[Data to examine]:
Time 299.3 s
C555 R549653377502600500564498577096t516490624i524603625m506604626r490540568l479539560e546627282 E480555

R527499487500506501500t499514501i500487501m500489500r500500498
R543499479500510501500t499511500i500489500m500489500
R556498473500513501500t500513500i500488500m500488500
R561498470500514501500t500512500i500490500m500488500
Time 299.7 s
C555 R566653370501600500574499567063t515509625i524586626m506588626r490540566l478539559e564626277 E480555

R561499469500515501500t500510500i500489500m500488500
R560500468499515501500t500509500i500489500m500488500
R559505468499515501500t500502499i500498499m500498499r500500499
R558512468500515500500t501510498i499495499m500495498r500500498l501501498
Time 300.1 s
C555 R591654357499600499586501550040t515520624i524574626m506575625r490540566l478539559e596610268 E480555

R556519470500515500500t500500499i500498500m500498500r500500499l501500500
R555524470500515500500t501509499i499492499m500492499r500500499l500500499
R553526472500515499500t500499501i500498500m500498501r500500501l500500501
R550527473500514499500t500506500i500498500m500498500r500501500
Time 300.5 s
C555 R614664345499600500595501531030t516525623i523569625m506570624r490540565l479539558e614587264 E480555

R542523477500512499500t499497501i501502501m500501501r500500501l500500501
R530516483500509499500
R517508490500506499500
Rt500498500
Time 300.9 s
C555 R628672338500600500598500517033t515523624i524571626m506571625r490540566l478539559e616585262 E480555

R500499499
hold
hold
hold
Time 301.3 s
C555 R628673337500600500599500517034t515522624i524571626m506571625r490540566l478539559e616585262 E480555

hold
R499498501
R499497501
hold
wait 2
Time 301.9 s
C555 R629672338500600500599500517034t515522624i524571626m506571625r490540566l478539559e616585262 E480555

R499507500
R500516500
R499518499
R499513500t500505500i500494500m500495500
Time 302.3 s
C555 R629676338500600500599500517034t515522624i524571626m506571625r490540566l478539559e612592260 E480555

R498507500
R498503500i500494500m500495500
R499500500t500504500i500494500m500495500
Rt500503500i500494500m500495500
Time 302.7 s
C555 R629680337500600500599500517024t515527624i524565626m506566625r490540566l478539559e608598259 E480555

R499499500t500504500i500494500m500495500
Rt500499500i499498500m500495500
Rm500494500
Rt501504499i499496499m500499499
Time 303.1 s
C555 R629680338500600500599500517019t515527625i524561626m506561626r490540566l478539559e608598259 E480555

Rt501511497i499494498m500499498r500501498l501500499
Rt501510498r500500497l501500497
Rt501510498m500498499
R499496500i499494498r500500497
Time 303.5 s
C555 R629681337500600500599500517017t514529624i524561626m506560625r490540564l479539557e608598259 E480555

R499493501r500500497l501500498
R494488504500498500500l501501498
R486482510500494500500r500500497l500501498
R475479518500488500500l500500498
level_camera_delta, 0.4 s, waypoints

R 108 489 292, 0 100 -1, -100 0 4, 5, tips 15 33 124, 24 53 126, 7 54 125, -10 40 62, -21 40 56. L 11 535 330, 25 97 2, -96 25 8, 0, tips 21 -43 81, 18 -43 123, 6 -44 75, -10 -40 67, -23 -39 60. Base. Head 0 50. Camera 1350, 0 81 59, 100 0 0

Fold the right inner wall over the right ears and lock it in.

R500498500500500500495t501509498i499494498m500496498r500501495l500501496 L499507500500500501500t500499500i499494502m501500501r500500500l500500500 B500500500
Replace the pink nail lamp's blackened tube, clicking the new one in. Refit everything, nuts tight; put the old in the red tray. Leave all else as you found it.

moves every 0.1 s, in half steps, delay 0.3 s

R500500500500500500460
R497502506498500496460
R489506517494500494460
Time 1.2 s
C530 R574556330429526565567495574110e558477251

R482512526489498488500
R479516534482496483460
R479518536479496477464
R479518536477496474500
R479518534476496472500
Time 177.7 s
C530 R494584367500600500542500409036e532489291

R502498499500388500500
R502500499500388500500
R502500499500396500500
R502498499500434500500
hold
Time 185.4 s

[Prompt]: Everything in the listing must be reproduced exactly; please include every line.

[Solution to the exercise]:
Time 299.3 s
C555 R549653377502600500564498577096t516490624i524603625m506604626r490540568l479539560e546627282 E480555

R527499487500506501500t499514501i500487501m500489500r500500498
R543499479500510501500t499511500i500489500m500489500
R556498473500513501500t500513500i500488500m500488500
R561498470500514501500t500512500i500490500m500488500
Time 299.7 s
C555 R566653370501600500574499567063t515509625i524586626m506588626r490540566l478539559e564626277 E480555

R561499469500515501500t500510500i500489500m500488500
R560500468499515501500t500509500i500489500m500488500
R559505468499515501500t500502499i500498499m500498499r500500499
R558512468500515500500t501510498i499495499m500495498r500500498l501501498
Time 300.1 s
C555 R591654357499600499586501550040t515520624i524574626m506575625r490540566l478539559e596610268 E480555

R556519470500515500500t500500499i500498500m500498500r500500499l501500500
R555524470500515500500t501509499i499492499m500492499r500500499l500500499
R553526472500515499500t500499501i500498500m500498501r500500501l500500501
R550527473500514499500t500506500i500498500m500498500r500501500
Time 300.5 s
C555 R614664345499600500595501531030t516525623i523569625m506570624r490540565l479539558e614587264 E480555

R542523477500512499500t499497501i501502501m500501501r500500501l500500501
R530516483500509499500
R517508490500506499500
Rt500498500
Time 300.9 s
C555 R628672338500600500598500517033t515523624i524571626m506571625r490540566l478539559e616585262 E480555

R500499499
hold
hold
hold
Time 301.3 s
C555 R628673337500600500599500517034t515522624i524571626m506571625r490540566l478539559e616585262 E480555

hold
R499498501
R499497501
hold
wait 2
Time 301.9 s
C555 R629672338500600500599500517034t515522624i524571626m506571625r490540566l478539559e616585262 E480555

R499507500
R500516500
R499518499
R499513500t500505500i500494500m500495500
Time 302.3 s
C555 R629676338500600500599500517034t515522624i524571626m506571625r490540566l478539559e612592260 E480555

R498507500
R498503500i500494500m500495500
R499500500t500504500i500494500m500495500
Rt500503500i500494500m500495500
Time 302.7 s
C555 R629680337500600500599500517024t515527624i524565626m506566625r490540566l478539559e608598259 E480555

R499499500t500504500i500494500m500495500
Rt500499500i499498500m500495500
Rm500494500
Rt501504499i499496499m500499499
Time 303.1 s
C555 R629680338500600500599500517019t515527625i524561626m506561626r490540566l478539559e608598259 E480555

Rt501511497i499494498m500499498r500501498l501500499
Rt501510498r500500497l501500497
Rt501510498m500498499
R499496500i499494498r500500497
Time 303.5 s
C555 R629681337500600500599500517017t514529624i524561626m506560625r490540564l479539557e608598259 E480555

R499493501r500500497l501500498
R494488504500498500500l501501498
R486482510500494500500r500500497l500501498
R475479518500488500500l500500498
level_camera_delta, 0.4 s, waypoints

R 108 489 292, 0 100 -1, -100 0 4, 5, tips 15 33 124, 24 53 126, 7 54 125, -10 40 62, -21 40 56. L 11 535 330, 25 97 2, -96 25 8, 0, tips 21 -43 81, 18 -43 123, 6 -44 75, -10 -40 67, -23 -39 60. Base. Head 0 50. Camera 1350, 0 81 59, 100 0 0

Fold the right inner wall over the right ears and lock it in.

R500498500500500500495t501509498i499494498m500496498r500501495l500501496 L499507500500500501500t500499500i499494502m501500501r500500500l500500500 B500500500
Replace the pink nail lamp's blackened tube, clicking the new one in. Refit everything, nuts tight; put the old in the red tray. Leave all else as you found it.

moves every 0.1 s, in half steps, delay 0.3 s

R500500500500500500460
R497502506498500496460
R489506517494500494460
Time 1.2 s
C530 R574556330429526565567495574110e558477251

R482512526489498488500
R479516534482496483460
R479518536479496477464
R479518536477496474500
R479518534476496472500
Time 177.7 s
C530 R494584367500600500542500409036e532489291

R502498499500388500500
R502500499500388500500
R502500499500396500500
R502498499500434500500
hold
Time 185.4 s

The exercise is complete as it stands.